Lets Talk… Interests

Olaitan Asilokun
3 min readMar 14, 2021

I wanted this to be my first official post because figuring out my interests has been an area that I have personally struggled with and I believe it’s far too common in our generation to not be spoken about. This process has often filled me with so much uncertainty, specifically feeling as if there is a time limit on determining what my interests are and at some points have left me feeling lost, purposeless and one step behind.

I get bored easily and a lot of things don’t necessarily keep me interested, so I felt like I had to dig deep to figure out what sparks passion within me. Someone once told me to just focus on the things you’re naturally drawn to and explore it. As someone who overthinks, this advice has reminded me to not overcomplicate the meaning of interests.

For as long as I can remember I have always been drawn to adoption. I never fully understood why, but I found myself following several families on social media who have adopted or are waiting to adopt. I read their stories, empathize with them and realize that I am on this journey with them. I get so invested in staying updated with these families that I begin to feel their anticipation, joy, or sadness. I have been able to learn a good number of things from these families, seeing the good, the bad and everything in between because they’ve shared their personal experiences. Although the process seems unpredictable I have always had a natural love for adoption and it has been on my heart to one day adopt.
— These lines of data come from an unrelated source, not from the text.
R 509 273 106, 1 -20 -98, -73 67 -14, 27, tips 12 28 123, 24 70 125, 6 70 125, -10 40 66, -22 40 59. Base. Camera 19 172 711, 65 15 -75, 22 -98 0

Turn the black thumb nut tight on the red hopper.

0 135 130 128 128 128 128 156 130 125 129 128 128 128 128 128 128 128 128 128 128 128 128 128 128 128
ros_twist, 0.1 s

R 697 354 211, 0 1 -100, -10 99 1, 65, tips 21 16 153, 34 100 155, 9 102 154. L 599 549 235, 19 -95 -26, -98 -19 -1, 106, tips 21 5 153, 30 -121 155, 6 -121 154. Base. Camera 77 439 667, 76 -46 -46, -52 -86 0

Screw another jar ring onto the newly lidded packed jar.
Another area that’s always been near to my heart is social work. I know that sounds very broad because there are many areas of social work to focus on. Being an accounting major I spent most of my college career focused on progressing myself within that world and completing my degree. In my senior year, which was my 5th year of college, I figured it was about time to explore my interests. Fortunately, I got a job at an adult foster care and nothing warmed my heart more. Don’t get me wrong some aspects of the job were challenging, as I was working with patients who suffered from mental disorders such as schizophrenia and bipolar disorder. This experience made me feel impactful, genuinely happy, and selfless. Selfless in the sense that I was able to feel love and compassion despite not initially knowing them. I was also able to volunteer at a supportive housing facility for a short period of time, and being surrounded by parents and children who were so appreciative to the staff and open to accepting help was humbling. It allowed me to realize what brought joy into my life.
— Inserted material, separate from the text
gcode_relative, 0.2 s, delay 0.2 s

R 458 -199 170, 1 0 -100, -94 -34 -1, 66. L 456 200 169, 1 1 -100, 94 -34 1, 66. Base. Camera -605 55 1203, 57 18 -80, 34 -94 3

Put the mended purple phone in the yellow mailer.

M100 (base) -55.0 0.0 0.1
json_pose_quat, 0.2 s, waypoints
Lastly, one of the things that led me to starting my blog is my advice-giving skills! This is something I personally didn’t realize for myself until it was pointed out by multiple people, so I decided to dig deeper into it. I often find myself being a listening ear to the people closest to me. I love being able to give advice and seeing that they found it useful, genuinely makes me smile. I want to use this platform to do something similar, while also sharing my thoughts.
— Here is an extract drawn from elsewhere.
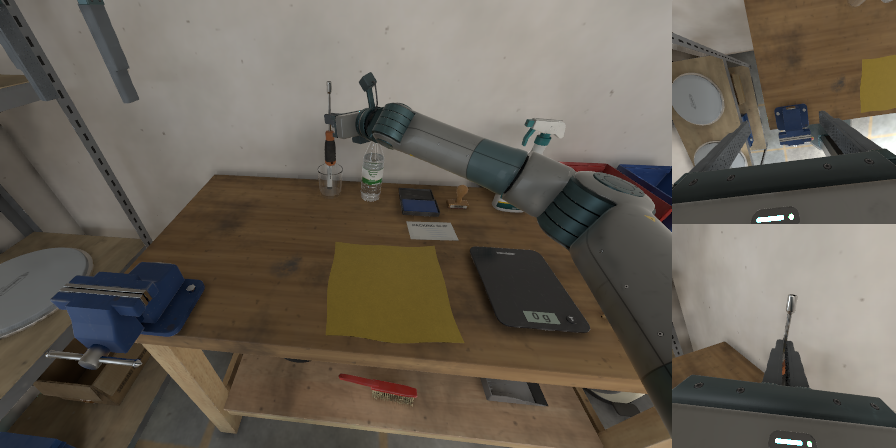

P.S. Don’t dim your light! If you’re naturally gifted at something, don’t let fear stop you from going after it head on. I get intimidated by speaking up, so this was a big step for me. I was honestly tired of being stuck and feeling “mediocre” and that’s because I knew there was so much more for me to give and the only thing holding me back was myself. These are just things that naturally came to me and instead of overthinking and seeing it as not “good enough” I tapped into them.